ERDOĞAN’A YANIT: YANIMDAKİLER FEVKALADE SAĞLAM
Erdoğan’ın sözlerine yanıt veren Akşener, kurmayları ve Gençlik Kolları yöneticilerinin yer aldığı bir fotoğrafla “Sayın Erdoğan, tavsiyeni dikkate aldım, yanımdakilere şöyle bir baktım... Gördüğün gibi yanımdakiler fevkalade sağlam, liyakat tavan. Ya senin yanındakiler nasıl?” paylaşımı yaptı. Akşener ayrıca İçişleri Bakanı Soylu’ya karşı 5 kuruşluk manevi tazminat davası açtı. Soylu’nun 13 Kasım’da yaptığı “PKK,HDP ve Akşener’in patronu ABD” açıklaması ile farklı tarihlerdeki açıklamaları davaya gerekçe gösterildi. Kılıçdaroğlu da kendisi için 'şerefsiz' diyen Soylu hakkında 200 bin TL'lik dava açtı.
KONTROLSÜZ GERİLİM İLE TESLİMİYETÇİ NORMALLEŞME ARASINDA SAVRULUYOR
Davutoğlu, Sisi ile teması yorumladı: Kontrolsüz gerilim ile teslimiyetçi normalleşme arasında
bir uçtan bir uca savruluyor. Türkiye’nin itibarı, Erdoğan’ın güç hesaplarına kurban edilemez.

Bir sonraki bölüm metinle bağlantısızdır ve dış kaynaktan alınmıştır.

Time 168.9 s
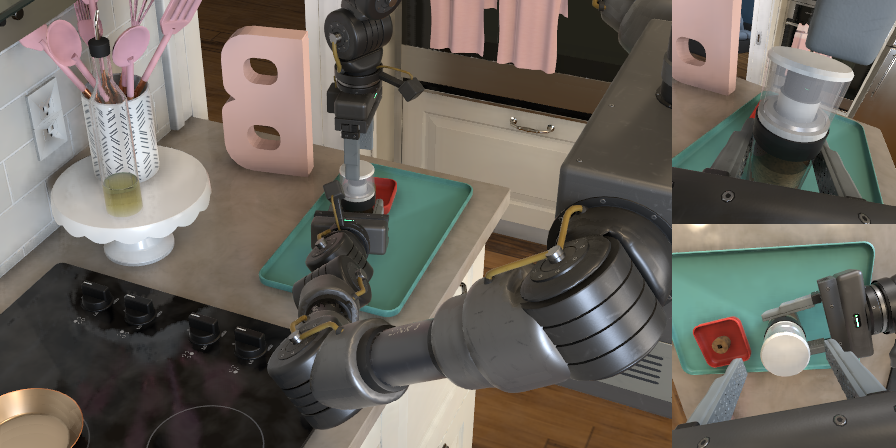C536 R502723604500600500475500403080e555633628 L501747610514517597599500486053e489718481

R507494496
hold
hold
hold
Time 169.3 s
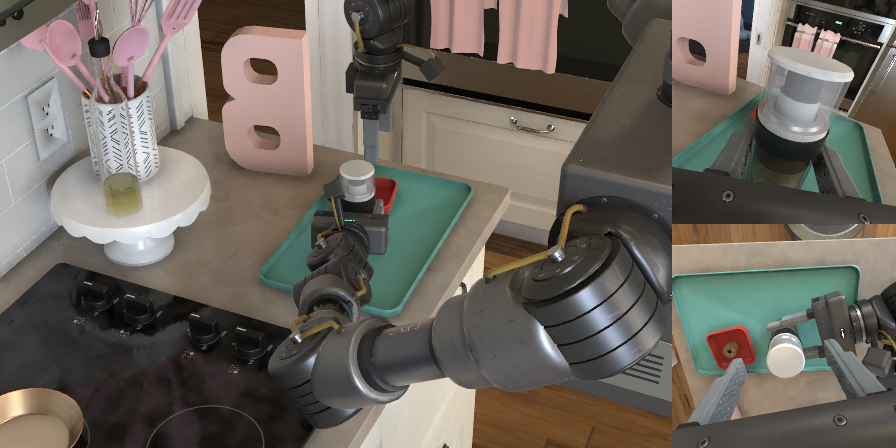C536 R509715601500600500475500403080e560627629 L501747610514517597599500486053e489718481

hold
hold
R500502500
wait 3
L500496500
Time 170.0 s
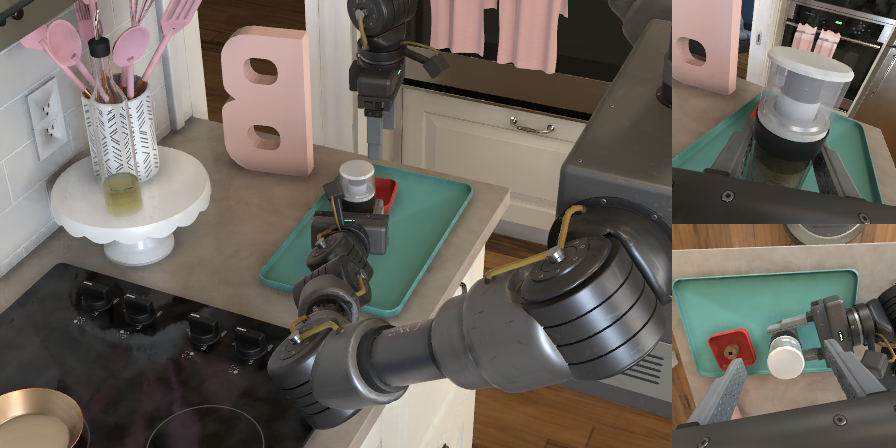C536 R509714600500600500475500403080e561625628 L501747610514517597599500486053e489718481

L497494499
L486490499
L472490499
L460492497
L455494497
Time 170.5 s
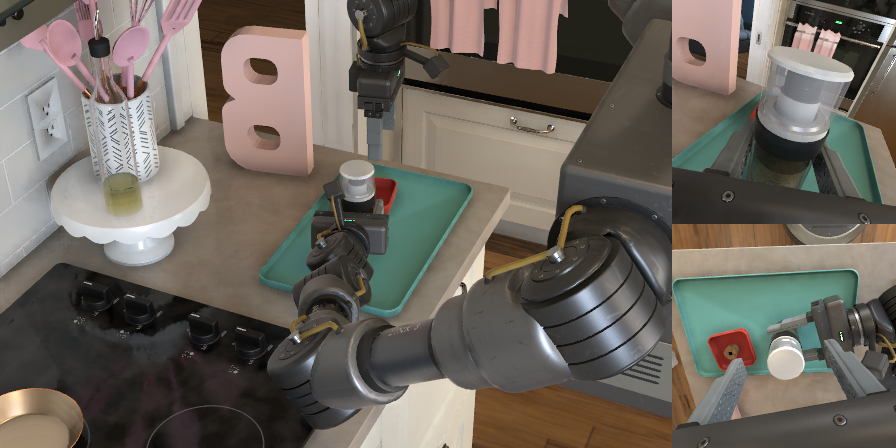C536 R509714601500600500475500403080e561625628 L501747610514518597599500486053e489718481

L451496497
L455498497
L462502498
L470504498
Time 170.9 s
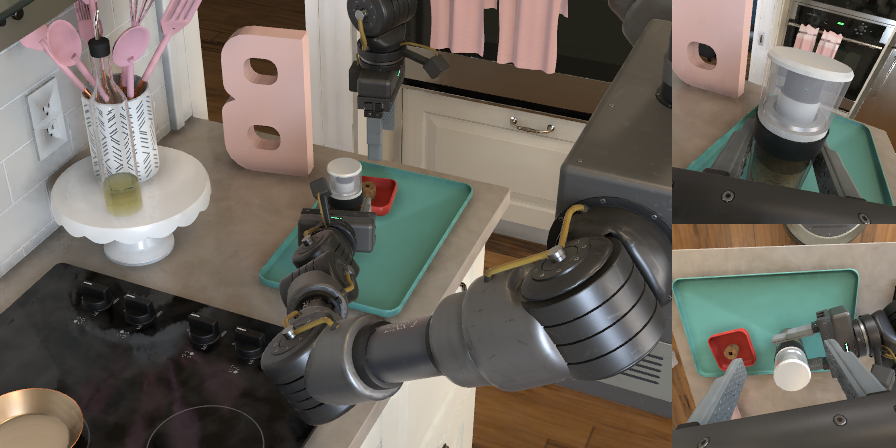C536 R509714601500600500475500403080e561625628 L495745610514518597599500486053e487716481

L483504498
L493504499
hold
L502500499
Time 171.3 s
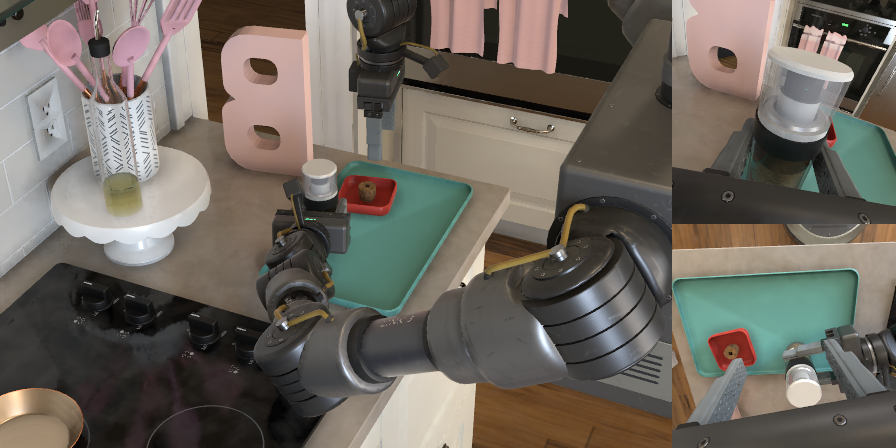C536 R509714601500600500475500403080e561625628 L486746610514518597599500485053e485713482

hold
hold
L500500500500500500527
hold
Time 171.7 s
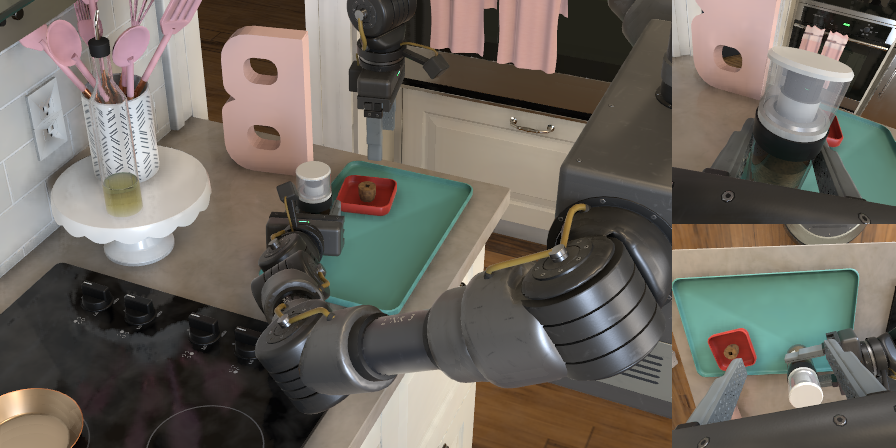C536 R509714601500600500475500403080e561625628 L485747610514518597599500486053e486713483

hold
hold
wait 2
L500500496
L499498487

Gelecek Partisi Genel Başkanı Ahmet Davutoğlu, Ankara’da düzenlenen toplantıda partisinin ‘Çocuk Politikaları Reformu: Gelecek Modeli’ni açıkladı. Davutoğlu, sunum sonrasında soruları yanıtladı. Karkamış saldırısına değinen Davutoğlu, hayatını kaybedenlerin yakınlarına başsağlığı, yaralılara ise acil şifalar diledi. Davutoğlu “Bu konuda da saldırının yapıldığı mevzileri en şiddetli şekilde cezalandırılmasını diliyorum” dedi.

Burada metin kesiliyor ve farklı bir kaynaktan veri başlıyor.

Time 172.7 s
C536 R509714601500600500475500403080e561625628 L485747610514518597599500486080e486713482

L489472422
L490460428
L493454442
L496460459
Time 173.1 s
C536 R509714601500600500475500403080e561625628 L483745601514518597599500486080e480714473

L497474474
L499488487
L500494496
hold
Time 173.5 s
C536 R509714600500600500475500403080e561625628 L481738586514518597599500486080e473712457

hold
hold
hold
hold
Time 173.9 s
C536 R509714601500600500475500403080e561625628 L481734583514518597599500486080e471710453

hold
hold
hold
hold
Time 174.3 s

Cumhurbaşkanı Erdoğan’ın Mısır Devlet Başkanı Abdülfettah Sisi ile selamlaşmasına ilişkin yöneltilen bir soruyu değerlendiren Davutoğlu, durumu “İki yüzlü diplomasi” olarak yorumladı. Gazete Duvar’dan Müzeyyen Yüce’nin aktardığına göre Davutoğlu, şu mesajları verdi: “Sayın Erdoğan’ın iktidarına güç veren her şey mübah sayılıyor. Dış politikada gerilim yaşarsınız. Mesele gerilimleri belli bir kontrol altında tutmak ve o kontrolün dışında ulusal çukurları etkilemeyecek karar sürecini işletmek. Yine ülkeler ile normalleşme de yapabilirsiniz. Burada da mesele ülkenizin onurunu rencide etmemek ve teslimiyetçi bir normalleşmenin olmamasıdır. Erdoğan, kontrolsüz gerilim ile teslimiyetçi normalleşme arasında bir uçtan bir uca savruluyor. Bu gerilimin haklı ve ilkesel bir duruşla kontrollü sürdürülmesi konusunda çok ciddi mücadele verdik. Maalesef bu çabaları etkisiz hale getirdi. Bu ilkesiz bir politikadır. Türkiye’nin itibarı rencide edilemez, Erdoğan’ın güç hesaplarına kurban edilemez. İç siyasette başkalarını HDP ile işbirliği dolayısıyla suçladıkları bir dönemde özel jetlerle Demirtaş’a sunulan imkanlarla Sisi ile verilen fotoğraftaki yol ve yöntem aynıdır. Eğer Sayın Erdoğan, bugün Washington’da ABD Başkanı Joe Biden’dan bir saat değil, 15 dakika görüşme daveti alsın, bugün terörle suçlayarak operasyon yaptığı PKK ve PYD ile de görüşmeye hazır hale gelir.”